HERKESE MERHABA!


Amacım; bu kız bize ne anlatmış diye merak edip bakmanız. O kadar... Çünkü herşeye çok kafa yoruyorum. Huyum bu! Çok kolay mutlu oluyorum, çok kolay korkuyorum, çok kolay heyecanlanıyorum, herşeyi çabucak hissediyorum. Sohbete bayılıyorum. Sanmayın ki yalnızım konuşamıyorum da buraya yazıyorum. Aksine düşüncelerimi daha çok insanla paylaşmak istiyorum. Bu yüzden yazıyorum. Aklıma gelen herşey üzerine yazacağım.















12 Ekim 2016 Çarşamba

           



SANAT VE DEMOKRASİ İLİŞKİSİ



         Tüm sanatlar (kendine özgü koşullar çerçevesinde) bilmeden olduğumuz şeyi bize göstermeye çalışan deneyim olarak ortaya çıkmaktadır. Bu deneyimin insanda yarattığı muğlak hisler de olmaktadır. Gerçek ya da hayali deneyimlemek ister insan. Baudelaire’nin dediği gibi “Olağanüstü ve kaba saba büyüsüyle bana güzel illüzyonlar yaşatabilen dioramalara gitmek” tir insanın istediği.

        Atina toplumu ile Sparta’nın militer hayatı arasında açık bir çatışma olarak görünen Peloponnesos Savaşı sonrası ölen askerler için Perikles yaptığı bir cenaze söylevinde şöyle demiştir. “İktidar bir azınlığın değil bütün halkın elindedir, yasa önünde herkes eşittir”. Emirleri körü körüne yerine getirmektense, tartışıp, birlikte akıl yürütmekten bahsetmektedir. Bu düşünceyi temel alan Atina demokrasisi yurttaşların da düşüncelerini başkalarına açmalarına büyük önem vermekteydi ki; sanatın da en büyük ediminin altında yatan düşüncenin ifade edilmesi gereği de, gücünü demokrasiden almaktadır.

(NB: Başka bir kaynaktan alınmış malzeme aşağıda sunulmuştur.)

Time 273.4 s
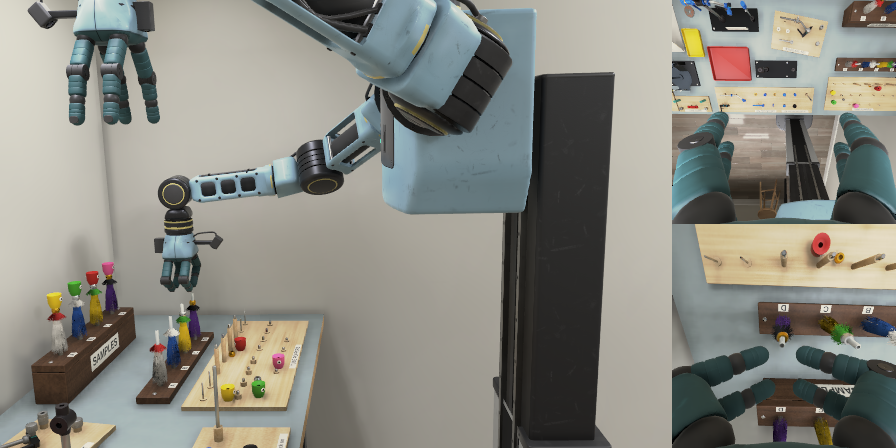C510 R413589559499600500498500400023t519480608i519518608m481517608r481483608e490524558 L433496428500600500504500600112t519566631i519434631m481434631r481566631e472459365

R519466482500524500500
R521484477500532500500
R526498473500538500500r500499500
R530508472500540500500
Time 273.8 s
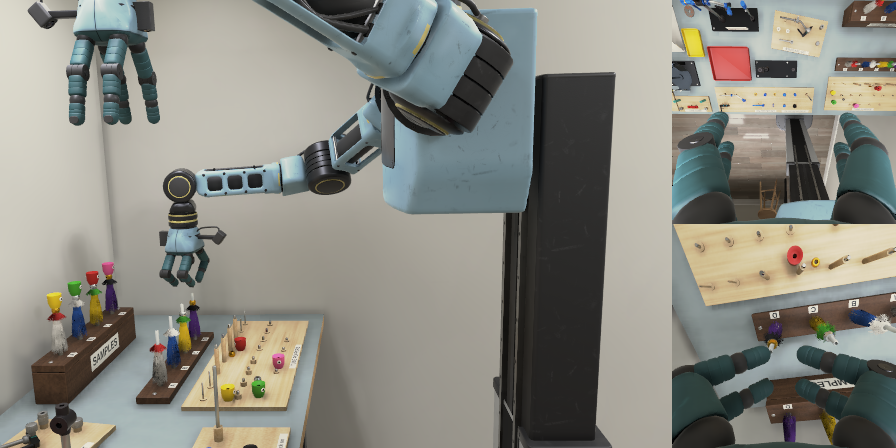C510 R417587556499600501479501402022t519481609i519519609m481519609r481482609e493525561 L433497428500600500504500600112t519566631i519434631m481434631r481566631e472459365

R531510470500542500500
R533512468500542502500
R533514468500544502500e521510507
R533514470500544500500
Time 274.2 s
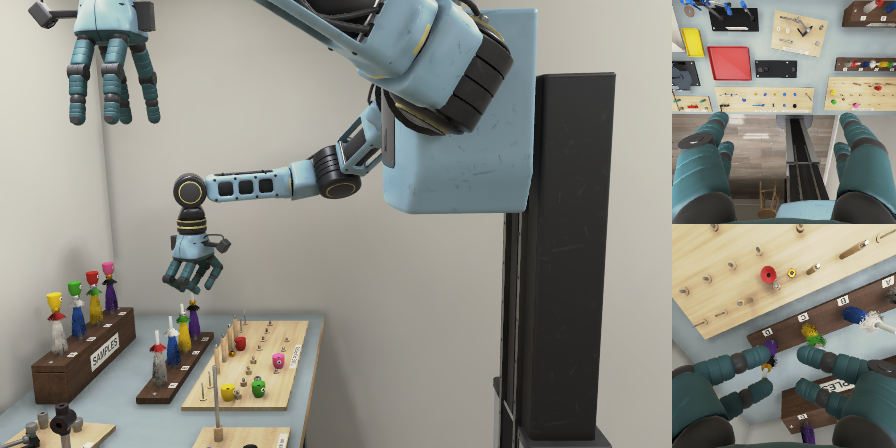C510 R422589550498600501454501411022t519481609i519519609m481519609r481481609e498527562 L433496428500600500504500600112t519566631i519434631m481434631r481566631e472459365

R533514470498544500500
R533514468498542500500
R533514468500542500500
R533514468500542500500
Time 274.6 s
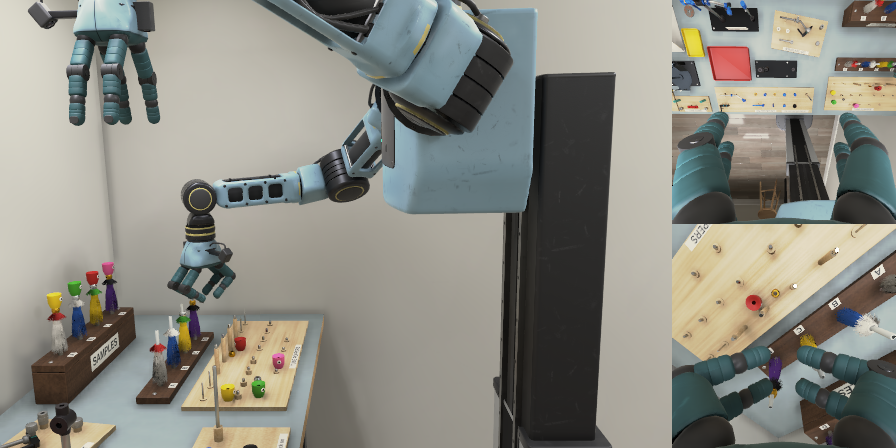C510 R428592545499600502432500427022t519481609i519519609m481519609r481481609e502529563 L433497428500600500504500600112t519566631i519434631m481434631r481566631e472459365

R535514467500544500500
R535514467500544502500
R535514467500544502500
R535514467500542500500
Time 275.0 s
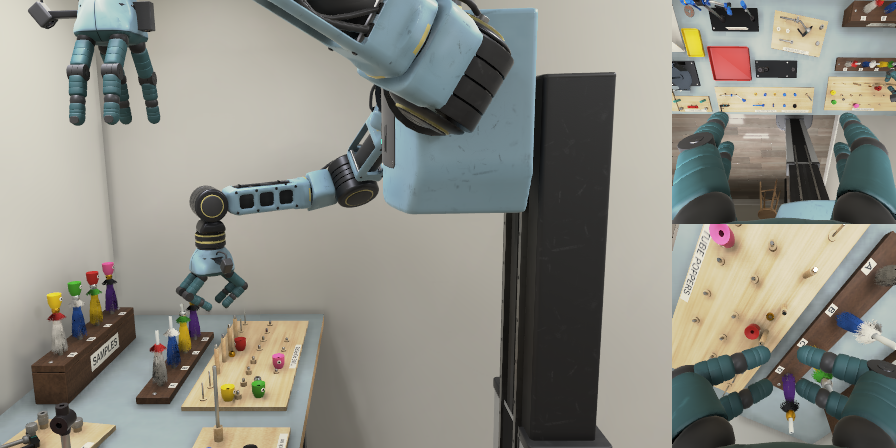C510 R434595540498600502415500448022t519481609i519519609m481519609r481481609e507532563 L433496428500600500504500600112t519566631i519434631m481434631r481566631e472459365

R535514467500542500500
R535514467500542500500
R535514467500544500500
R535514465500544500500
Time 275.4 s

         Platon’a göre görünürdeki gerçeğin derin gerçekliğine giden yol özgün olmalıdır. France Farago tarafından bu durum; özüne bağlı kalma üzerine kurulu bir nimesis olarak yorumlanmaktadır (F.Farago, syf: 14). Sanatın gerçeği söyleme iddiasıyla başka bir görüntü yansıtmasındaki sebep ne olmalıdır? İnsan içine daldığı kurgunun farkındadır ve gerçek aslında yokluk kipinde var edilmiştir. Ve Platon’un “Devlet” adlı eserindeki mağara benzetmesindeki gibi sanat aslında bir araçtır. Şöyle ki;

       Mağarada hapis kalan kişi yüzünü ışığa aniden dönmez. İlk yanılsamadan kurtulmak için, yavaş yavaş görüntüleri geçmesi gerekir ve bunun için de, başlangıç durumundaki zayıf ışıkların ötesinde geçilebilecek bir ışığın varlığının bilincinde olması gerekir. Başlangıçtaki bilgisizlik olan ve mağarada hapis kalmanın neden olduğu körlüğün açığa çıkmasını sağlayacak bir aracı gerekmektedir. Sanat kesinlikle böyle bir rol oynamaktadır.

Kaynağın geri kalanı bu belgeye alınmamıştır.